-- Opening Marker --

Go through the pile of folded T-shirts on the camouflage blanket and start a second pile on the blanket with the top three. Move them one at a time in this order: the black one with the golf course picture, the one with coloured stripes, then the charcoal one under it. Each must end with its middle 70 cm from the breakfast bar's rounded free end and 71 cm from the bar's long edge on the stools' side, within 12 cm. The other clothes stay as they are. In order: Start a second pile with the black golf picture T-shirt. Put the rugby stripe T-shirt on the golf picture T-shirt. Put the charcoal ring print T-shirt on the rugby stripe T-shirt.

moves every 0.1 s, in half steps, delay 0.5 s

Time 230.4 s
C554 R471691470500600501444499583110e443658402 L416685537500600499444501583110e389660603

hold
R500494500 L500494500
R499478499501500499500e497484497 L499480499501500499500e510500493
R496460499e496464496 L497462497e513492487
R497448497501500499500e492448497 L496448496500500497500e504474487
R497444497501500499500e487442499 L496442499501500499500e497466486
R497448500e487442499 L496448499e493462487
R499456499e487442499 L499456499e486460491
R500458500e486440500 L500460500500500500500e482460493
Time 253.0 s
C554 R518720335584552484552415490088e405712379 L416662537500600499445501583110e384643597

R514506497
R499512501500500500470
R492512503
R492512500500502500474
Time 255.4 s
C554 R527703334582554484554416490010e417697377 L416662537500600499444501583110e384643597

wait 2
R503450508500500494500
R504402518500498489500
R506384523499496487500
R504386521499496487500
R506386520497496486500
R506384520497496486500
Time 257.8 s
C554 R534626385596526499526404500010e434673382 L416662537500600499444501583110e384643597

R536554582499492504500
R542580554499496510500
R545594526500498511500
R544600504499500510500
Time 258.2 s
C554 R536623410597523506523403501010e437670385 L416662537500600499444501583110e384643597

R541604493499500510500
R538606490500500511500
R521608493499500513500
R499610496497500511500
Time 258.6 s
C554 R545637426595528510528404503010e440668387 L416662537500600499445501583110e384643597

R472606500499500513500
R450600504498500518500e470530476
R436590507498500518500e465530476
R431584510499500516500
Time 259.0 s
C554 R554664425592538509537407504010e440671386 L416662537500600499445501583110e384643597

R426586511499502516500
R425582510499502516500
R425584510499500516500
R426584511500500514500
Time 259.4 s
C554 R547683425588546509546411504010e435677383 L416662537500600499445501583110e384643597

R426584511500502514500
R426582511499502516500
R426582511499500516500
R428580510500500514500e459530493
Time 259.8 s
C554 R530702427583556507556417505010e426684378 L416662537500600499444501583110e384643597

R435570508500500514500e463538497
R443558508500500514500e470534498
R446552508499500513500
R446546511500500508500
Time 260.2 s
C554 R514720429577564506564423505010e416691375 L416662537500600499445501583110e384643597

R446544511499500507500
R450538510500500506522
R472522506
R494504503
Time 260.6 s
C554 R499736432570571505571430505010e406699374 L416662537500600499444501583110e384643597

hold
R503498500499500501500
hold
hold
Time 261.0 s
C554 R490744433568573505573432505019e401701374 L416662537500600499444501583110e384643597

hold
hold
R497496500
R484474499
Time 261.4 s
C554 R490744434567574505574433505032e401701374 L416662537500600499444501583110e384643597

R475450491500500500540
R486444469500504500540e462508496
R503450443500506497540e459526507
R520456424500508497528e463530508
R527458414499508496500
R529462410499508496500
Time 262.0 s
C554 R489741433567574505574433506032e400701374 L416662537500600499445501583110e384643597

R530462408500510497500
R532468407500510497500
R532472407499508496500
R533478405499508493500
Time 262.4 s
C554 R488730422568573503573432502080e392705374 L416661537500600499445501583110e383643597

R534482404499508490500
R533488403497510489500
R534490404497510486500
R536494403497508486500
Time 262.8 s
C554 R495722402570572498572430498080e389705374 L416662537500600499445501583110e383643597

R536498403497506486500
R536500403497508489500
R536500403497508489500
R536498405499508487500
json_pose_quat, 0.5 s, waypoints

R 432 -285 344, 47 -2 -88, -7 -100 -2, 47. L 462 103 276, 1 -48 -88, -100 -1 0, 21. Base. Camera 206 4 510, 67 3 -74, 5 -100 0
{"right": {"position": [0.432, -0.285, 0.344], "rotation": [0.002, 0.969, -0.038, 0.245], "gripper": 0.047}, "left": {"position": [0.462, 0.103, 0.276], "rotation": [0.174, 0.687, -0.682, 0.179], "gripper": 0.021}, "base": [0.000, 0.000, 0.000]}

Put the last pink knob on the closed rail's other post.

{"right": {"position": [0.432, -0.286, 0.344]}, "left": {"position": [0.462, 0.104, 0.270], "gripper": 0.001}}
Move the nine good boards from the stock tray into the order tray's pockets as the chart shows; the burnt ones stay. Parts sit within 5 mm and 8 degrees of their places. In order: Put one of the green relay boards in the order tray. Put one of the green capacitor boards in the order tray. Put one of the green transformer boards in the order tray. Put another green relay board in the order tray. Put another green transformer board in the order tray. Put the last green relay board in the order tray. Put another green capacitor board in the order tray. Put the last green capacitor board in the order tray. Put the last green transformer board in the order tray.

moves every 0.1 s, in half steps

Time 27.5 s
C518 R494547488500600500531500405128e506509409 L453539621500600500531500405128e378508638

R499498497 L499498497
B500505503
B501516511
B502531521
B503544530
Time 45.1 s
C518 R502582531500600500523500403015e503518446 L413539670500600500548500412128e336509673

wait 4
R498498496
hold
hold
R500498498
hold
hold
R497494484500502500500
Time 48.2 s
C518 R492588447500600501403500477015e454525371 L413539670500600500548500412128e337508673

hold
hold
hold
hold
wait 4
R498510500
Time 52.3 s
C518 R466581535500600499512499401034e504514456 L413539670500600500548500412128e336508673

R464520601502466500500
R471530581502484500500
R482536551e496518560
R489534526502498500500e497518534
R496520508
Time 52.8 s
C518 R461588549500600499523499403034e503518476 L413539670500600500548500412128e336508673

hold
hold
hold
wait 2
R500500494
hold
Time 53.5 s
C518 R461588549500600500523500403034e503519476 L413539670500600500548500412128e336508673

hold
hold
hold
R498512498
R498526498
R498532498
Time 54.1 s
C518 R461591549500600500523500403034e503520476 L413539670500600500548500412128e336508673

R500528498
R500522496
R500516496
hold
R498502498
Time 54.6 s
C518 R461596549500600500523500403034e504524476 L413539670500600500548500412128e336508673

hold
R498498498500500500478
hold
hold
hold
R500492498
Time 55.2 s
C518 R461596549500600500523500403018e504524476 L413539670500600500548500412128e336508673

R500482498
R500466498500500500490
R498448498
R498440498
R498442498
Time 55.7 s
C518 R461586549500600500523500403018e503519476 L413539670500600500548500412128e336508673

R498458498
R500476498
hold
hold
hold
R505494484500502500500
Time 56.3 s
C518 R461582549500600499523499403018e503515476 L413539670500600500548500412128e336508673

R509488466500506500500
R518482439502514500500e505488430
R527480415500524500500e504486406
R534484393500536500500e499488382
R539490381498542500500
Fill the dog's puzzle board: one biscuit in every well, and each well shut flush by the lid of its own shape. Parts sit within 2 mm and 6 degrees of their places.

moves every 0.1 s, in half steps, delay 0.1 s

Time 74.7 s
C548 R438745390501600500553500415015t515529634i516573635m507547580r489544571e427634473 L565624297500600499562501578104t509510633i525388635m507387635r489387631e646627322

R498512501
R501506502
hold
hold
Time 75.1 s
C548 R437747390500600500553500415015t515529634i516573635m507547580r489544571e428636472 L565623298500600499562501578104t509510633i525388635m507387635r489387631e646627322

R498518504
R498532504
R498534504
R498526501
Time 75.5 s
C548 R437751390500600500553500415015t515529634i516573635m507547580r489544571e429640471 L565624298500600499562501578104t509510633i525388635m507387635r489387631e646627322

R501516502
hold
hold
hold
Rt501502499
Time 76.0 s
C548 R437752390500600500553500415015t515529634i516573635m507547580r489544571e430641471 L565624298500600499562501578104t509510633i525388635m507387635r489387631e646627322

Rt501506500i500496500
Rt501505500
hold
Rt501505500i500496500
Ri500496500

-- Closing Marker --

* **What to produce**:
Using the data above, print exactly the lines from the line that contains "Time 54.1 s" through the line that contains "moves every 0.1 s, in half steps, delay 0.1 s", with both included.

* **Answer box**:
Time 54.1 s
C518 R461591549500600500523500403034e503520476 L413539670500600500548500412128e336508673

R500528498
R500522496
R500516496
hold
R498502498
Time 54.6 s
C518 R461596549500600500523500403034e504524476 L413539670500600500548500412128e336508673

hold
R498498498500500500478
hold
hold
hold
R500492498
Time 55.2 s
C518 R461596549500600500523500403018e504524476 L413539670500600500548500412128e336508673

R500482498
R500466498500500500490
R498448498
R498440498
R498442498
Time 55.7 s
C518 R461586549500600500523500403018e503519476 L413539670500600500548500412128e336508673

R498458498
R500476498
hold
hold
hold
R505494484500502500500
Time 56.3 s
C518 R461582549500600499523499403018e503515476 L413539670500600500548500412128e336508673

R509488466500506500500
R518482439502514500500e505488430
R527480415500524500500e504486406
R534484393500536500500e499488382
R539490381498542500500
Fill the dog's puzzle board: one biscuit in every well, and each well shut flush by the lid of its own shape. Parts sit within 2 mm and 6 degrees of their places.

moves every 0.1 s, in half steps, delay 0.1 s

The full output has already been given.